Talking about periods with your daughter can be quite tricky. Making her understand her changing body is crucial and needs to be done in the right ways. Even if you are well-prepared, you might find that things can turn out different from the way you expected. Here are some things you can keep in mind while having a conversation to make the best out of a period-talk and help her be better-equipped for what's to come.

Be open and relaxed

Often, either because of your own experiences or the taboo nature of the subject, talking about periods might seem awkward and make you anxious. However, your daughter will only feel comfortable discussing periods and accept it as a natural process of her growing up if you reflect the same attitude. So, be calm, composed and patient when you approach the subject.

Be age-sensitive

Since menstruation is closely connected to biological phenomena like puberty, reproduction, and sexuality, it can be hard to decide just how much information is safe to give her, and when. Although this decision can vary depending on your intuition or your daughter's pace, it is generally a good idea to start with small conversations on puberty, hormones and the changing body as early as around age 6. Age 9 and upwards, you can touch upon periods, symptoms, general body positivity and the reproductive system. If you wish, you can leave out the specifics of sex and pregnancy and initiate them later, at around 11 or 12 years' age, but make sure you answer your daughter's questions adequately. More on the right time to have the talk is covered in detail, here.

Do what works for your daughter

Every child is bound to be different in personality, temperament, and liking. Know what makes her tick, and include that to make your conversation enjoyable instead of looking forced or boring. You could watch videos about it together while talking, read a menstruation-based book or comic, or use any other resource. You can also connect things she likes or already knows to the discussion. If your little girl gets restless or does not want to talk, you might want to consider a later time. Nothing is more important than her feeling at ease. You can also consider transforming the conversation into play, going on a walk, etc. Sometimes, treating yourselves to ice-cream, or visiting your happy places once you're done can make it a valuable experience.
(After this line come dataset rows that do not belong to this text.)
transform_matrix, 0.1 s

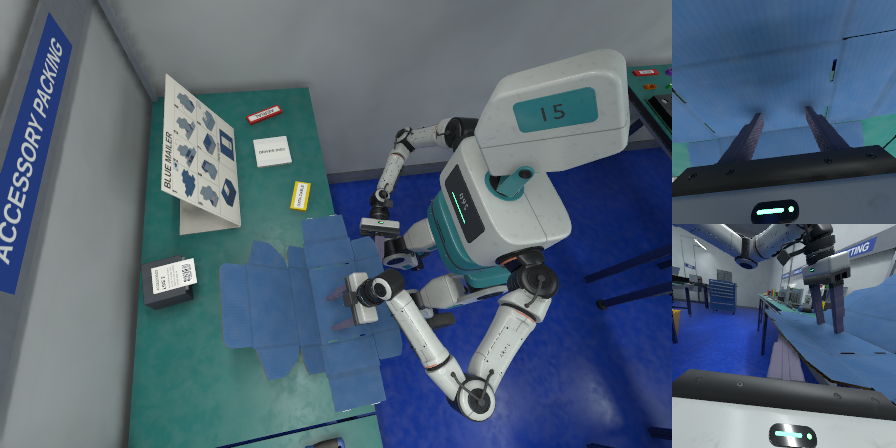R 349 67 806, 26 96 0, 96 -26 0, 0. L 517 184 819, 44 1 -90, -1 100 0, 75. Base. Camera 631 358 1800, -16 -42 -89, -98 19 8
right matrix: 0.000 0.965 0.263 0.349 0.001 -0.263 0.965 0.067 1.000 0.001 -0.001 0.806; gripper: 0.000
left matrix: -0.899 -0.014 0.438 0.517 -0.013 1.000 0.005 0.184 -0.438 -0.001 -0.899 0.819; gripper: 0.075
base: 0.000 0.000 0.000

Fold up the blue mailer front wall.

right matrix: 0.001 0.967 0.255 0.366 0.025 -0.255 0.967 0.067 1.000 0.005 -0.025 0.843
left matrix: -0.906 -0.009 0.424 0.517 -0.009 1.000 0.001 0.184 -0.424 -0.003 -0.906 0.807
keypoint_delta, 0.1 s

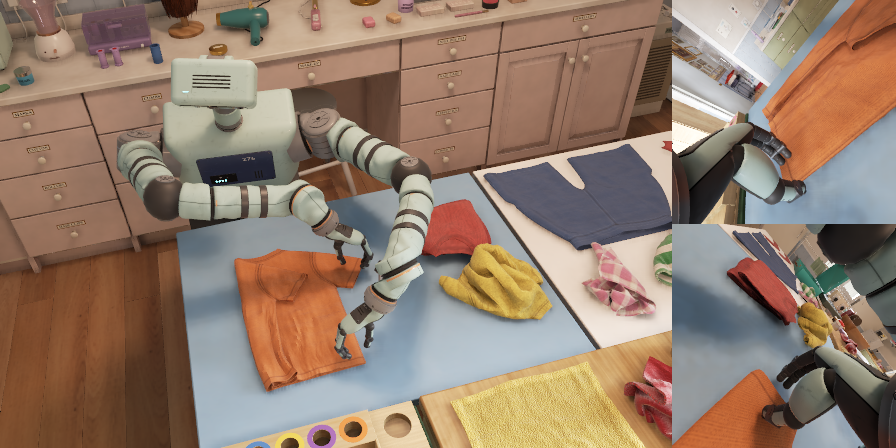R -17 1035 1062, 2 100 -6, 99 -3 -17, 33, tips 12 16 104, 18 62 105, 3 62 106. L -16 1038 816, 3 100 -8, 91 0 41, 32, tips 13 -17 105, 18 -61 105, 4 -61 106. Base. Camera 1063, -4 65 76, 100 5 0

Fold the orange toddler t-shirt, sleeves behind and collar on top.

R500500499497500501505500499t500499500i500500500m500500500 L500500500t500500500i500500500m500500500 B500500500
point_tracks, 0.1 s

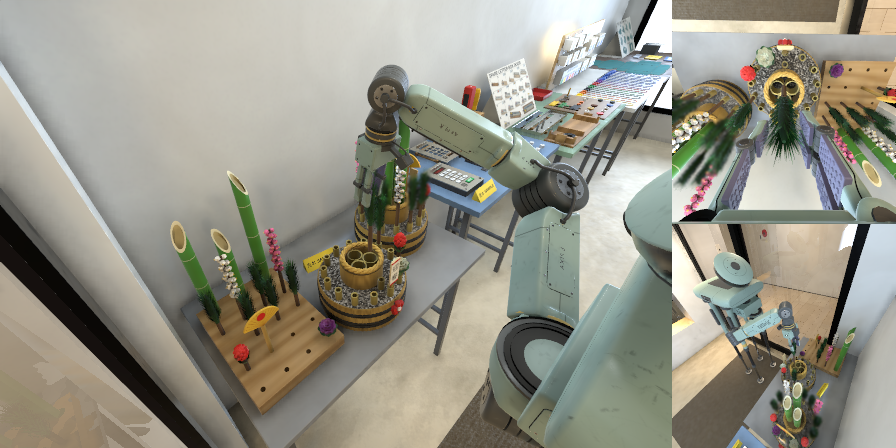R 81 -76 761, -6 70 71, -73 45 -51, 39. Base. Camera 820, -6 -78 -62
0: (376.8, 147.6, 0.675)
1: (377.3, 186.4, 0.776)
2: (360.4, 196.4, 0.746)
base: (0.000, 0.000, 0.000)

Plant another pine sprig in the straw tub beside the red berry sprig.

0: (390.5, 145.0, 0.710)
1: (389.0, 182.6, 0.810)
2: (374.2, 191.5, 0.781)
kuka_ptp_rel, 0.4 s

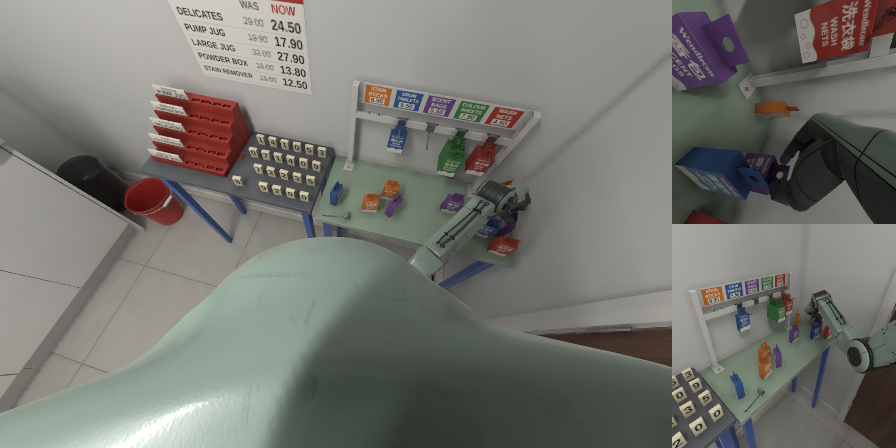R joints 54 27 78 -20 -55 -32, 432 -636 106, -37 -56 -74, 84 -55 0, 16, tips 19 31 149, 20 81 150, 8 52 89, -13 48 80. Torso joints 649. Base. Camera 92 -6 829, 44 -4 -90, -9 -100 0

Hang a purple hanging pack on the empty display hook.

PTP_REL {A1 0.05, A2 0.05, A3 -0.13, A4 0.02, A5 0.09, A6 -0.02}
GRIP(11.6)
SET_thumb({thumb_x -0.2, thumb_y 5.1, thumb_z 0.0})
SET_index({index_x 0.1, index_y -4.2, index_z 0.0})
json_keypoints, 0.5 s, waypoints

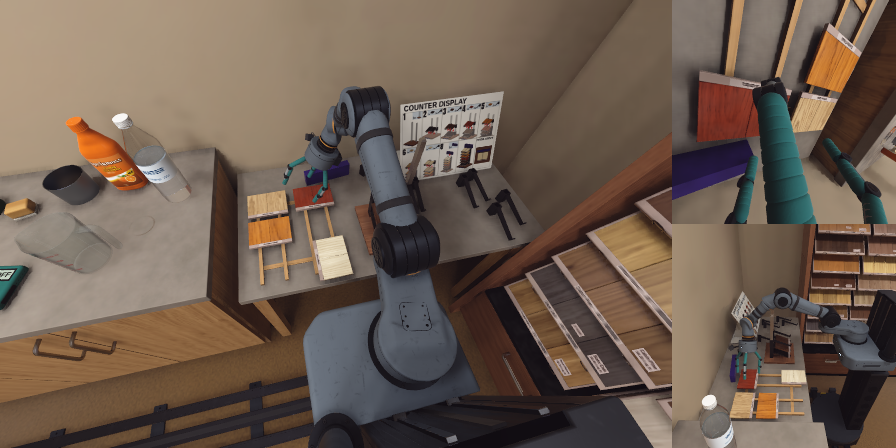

Have many small conversations

Another very useful approach to period-talks is breaking it into multiple ongoing conversations instead of one “big talk”. This helps normalize menstruation, removes any awkwardness and also lets her know that she can approach you whenever she wishes to. You can pick simple, everyday moments to talk about it like when you spot a sanitary pad advertisement, when you are back from the parlor, or when she asks you a question. The last thing you want is for it to look staged, and this helps it be spontaneous.

Have a healthy tone

Your tone plays a key role on how your daughter will identify with her body and menstruation. Be positive and yet, realistic. Validate her feelings. Tell her that it is normal to feel nervous, that it is natural and there's nothing to be worried about. Try to use specific words like 'vagina' and 'uterus' openly instead of being embarrassed or using slang phrases. Be scientific, but do not overwhelm her with terminologies. Most importantly, avoid calling it 'a curse' or emphasising how terrible it is. This can go a long way in your daughter being confident, positive and prepared.

Engage with questions

Your daughter will raise many questions about periods. Answer them to her satisfaction. If you don't know the answer, be honest about it and get back to her with a response. Even better, you can find out answers together. If she asks a question that you think could wait till she's older, be warm and encourage her curiosity. Then, provide an answer to only what she asks in a simplified way, promising a better explanation later. Period-talks are a two-way street. Ask her questions about what she has already heard or experienced. Chances are that she has already picked up things from her peers or noticed changes in herself. Really listening to her will make her feel valued. This also opens up an opportunity to correct any wrong information she may have.

Connect to personal experiences and stories

You can try to spark conversations by relating them to your own life or those of relatives and friends. Say, “When I first got my period…”, or “This one time I forgot to take a pad to school…”. However, try to be light and positive about it. Even if you're talking of a particularly bad incident, be realistic, but do not scare her about it. Instead, tell her what you learned from those experiences and how she can be better prepared.

Cover health issues, hygiene and problems

Once she knows about menstruation fairly well, you can also touch upon topics covering choosing menstrual hygiene products, pre-menstrual syndrome, cramps and other likely experiences, managing a leak, staying hygienic, toxic shock syndrome, etc. This will help a better understanding and ensure that period-talk is not a one time deal.